We started the research by looking at the CAPTCHAs most commonly available and potentially the best suited to BBC iD. The CAPTCHAs covered were distorted text and distorted images, 3D, logic and sound. We needed the research finished before BBC iD launched and with enough time for the BBC iD team to implement a solution if opted for.

We found that most image CAPTCHAs, including "select image type" and "select the one that is a..." could be cracked by existing software or would need a database of images so numerous to prevent logging as to be impractical. There are also the obvious accessibility issues such as vision impairment that needed to be taken into account for image CAPTCHAs. The accessibility issues and the need for constant database updates discounted this CAPTCHA type.

It appears that as a technology, 3D CAPTCHA is not mature enough. More information is needed over what the easiest models to interpret are, what is the optimal position of those models, what are the best textures and positioning of lighting. Many of these questions will be answered as the technology matures. 3D CAPTCHA has potential as it requires interpretation, life experience and spatial awareness. All things that software in the near future will continue to have difficulty with.

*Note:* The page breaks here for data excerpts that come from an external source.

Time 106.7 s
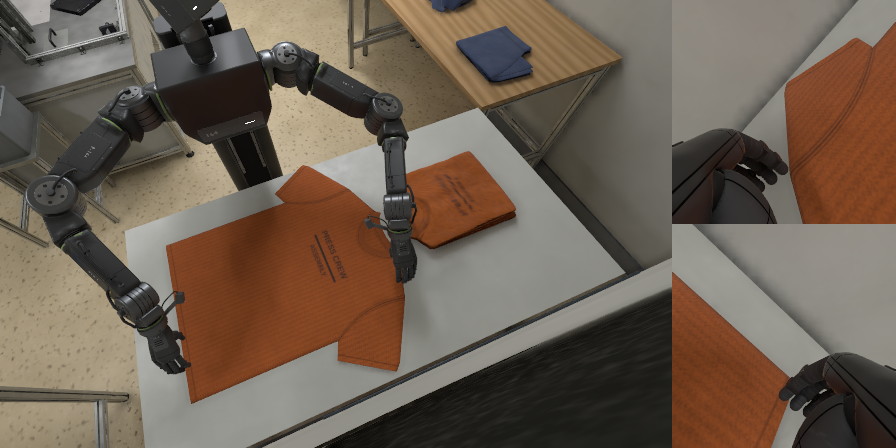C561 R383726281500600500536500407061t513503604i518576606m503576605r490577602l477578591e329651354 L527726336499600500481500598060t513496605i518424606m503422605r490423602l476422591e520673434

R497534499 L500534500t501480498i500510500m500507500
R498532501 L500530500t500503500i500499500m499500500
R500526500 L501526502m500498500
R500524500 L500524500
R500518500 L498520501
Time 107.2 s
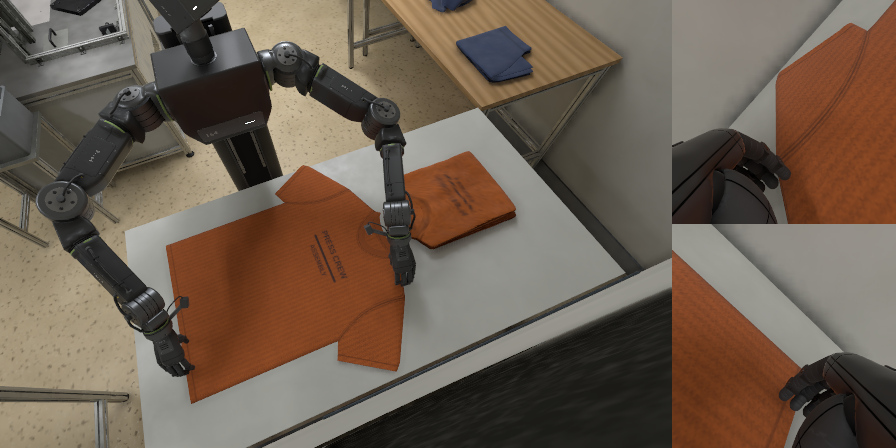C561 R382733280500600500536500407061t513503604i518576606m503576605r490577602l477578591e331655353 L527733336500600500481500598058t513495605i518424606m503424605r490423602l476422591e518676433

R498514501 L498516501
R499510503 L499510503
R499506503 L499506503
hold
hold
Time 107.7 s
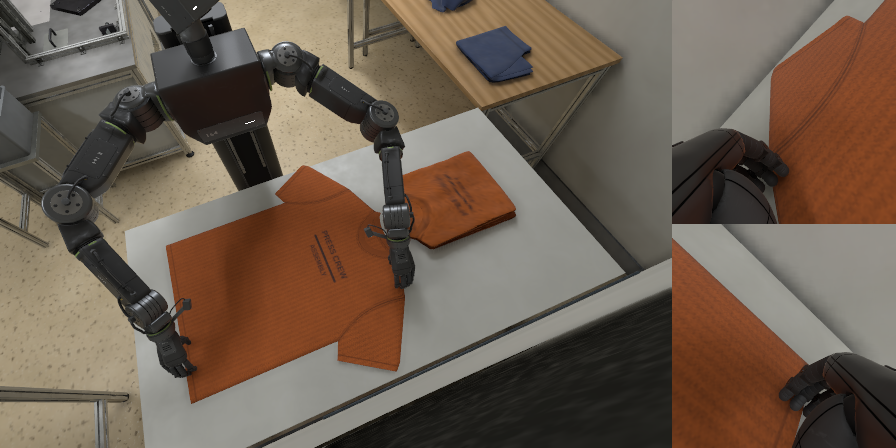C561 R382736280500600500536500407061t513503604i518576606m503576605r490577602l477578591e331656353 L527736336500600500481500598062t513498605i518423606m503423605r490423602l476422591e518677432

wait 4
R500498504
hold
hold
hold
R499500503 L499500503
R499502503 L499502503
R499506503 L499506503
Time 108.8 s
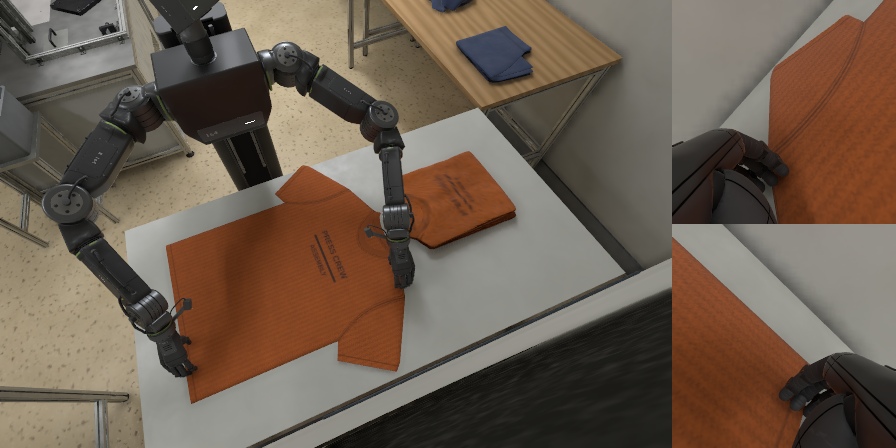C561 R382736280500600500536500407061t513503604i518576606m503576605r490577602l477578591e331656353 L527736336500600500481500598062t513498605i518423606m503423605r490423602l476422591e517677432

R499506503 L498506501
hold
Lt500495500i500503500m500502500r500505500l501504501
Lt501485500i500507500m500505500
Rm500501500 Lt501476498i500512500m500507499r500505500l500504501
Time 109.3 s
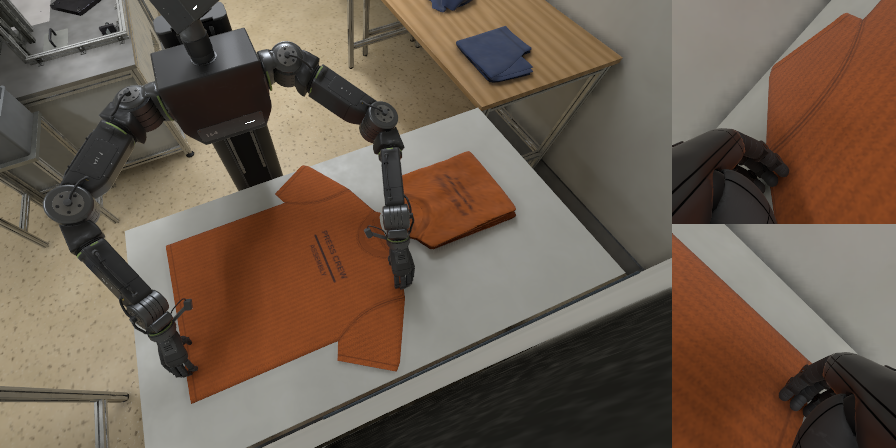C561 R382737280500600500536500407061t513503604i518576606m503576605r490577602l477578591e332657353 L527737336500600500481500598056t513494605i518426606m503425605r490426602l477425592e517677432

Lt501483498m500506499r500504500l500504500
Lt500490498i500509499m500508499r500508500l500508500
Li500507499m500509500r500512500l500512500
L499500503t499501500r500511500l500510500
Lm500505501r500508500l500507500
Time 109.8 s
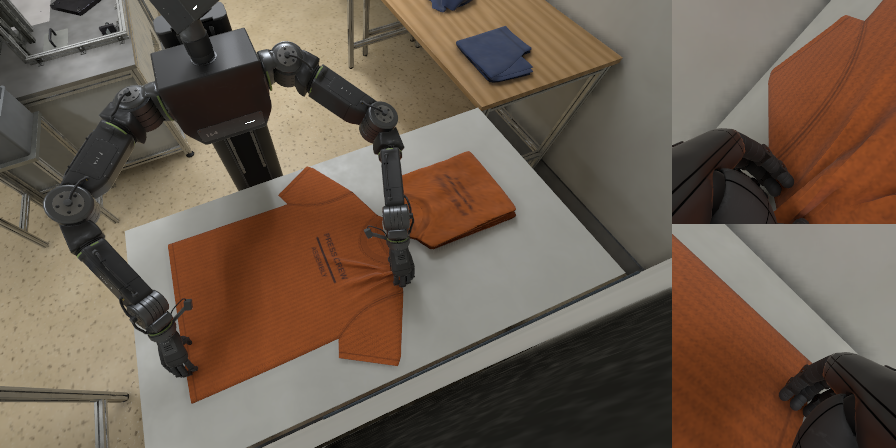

Next we looked at distorted text and logic puzzles. We recognised that not all distorted text was appropriate and we weren't sure about logic puzzles. Distorted text has an advantage over most other CAPTCHAs. There is community support for users with accessibility needs in the form of browser plug-ins and websites that can either decipher CAPTCHA text or send it to a human volunteer to decipher and send a result back. This is a double-edged sword, it shows that it can be cracked but with the secrecy around the plug-in technology, the need to register for access and submittal limits it is an acceptable compromise.

This mock up of Captcha for BBC iD was never used

This mock up of what Captcha might look like on BBC iD was never used

We settled on looking into CAPTCHAs that were distorted text and logic puzzles, we also tested sound features added to help with accessibility. After arranging a user testing session with a variety of users, with and without accessibility needs, we mocked up 3 types of pages with CAPTCHAs (a logic and two distorted words) and an audio component and 1 without.

The results were not unexpected. Many users did not know what a CAPTCHA was or understand why they were needed. Most users found them annoying. Visually impaired participants expected full accessibility from the BBC and felt it would affect our reputation to use them. Elderly users had issues with the distorted text. The logic puzzles were found to be odd and patronising. The audio was struggled with. Overall, extremely negative feelings were expressed towards CAPTCHA technology.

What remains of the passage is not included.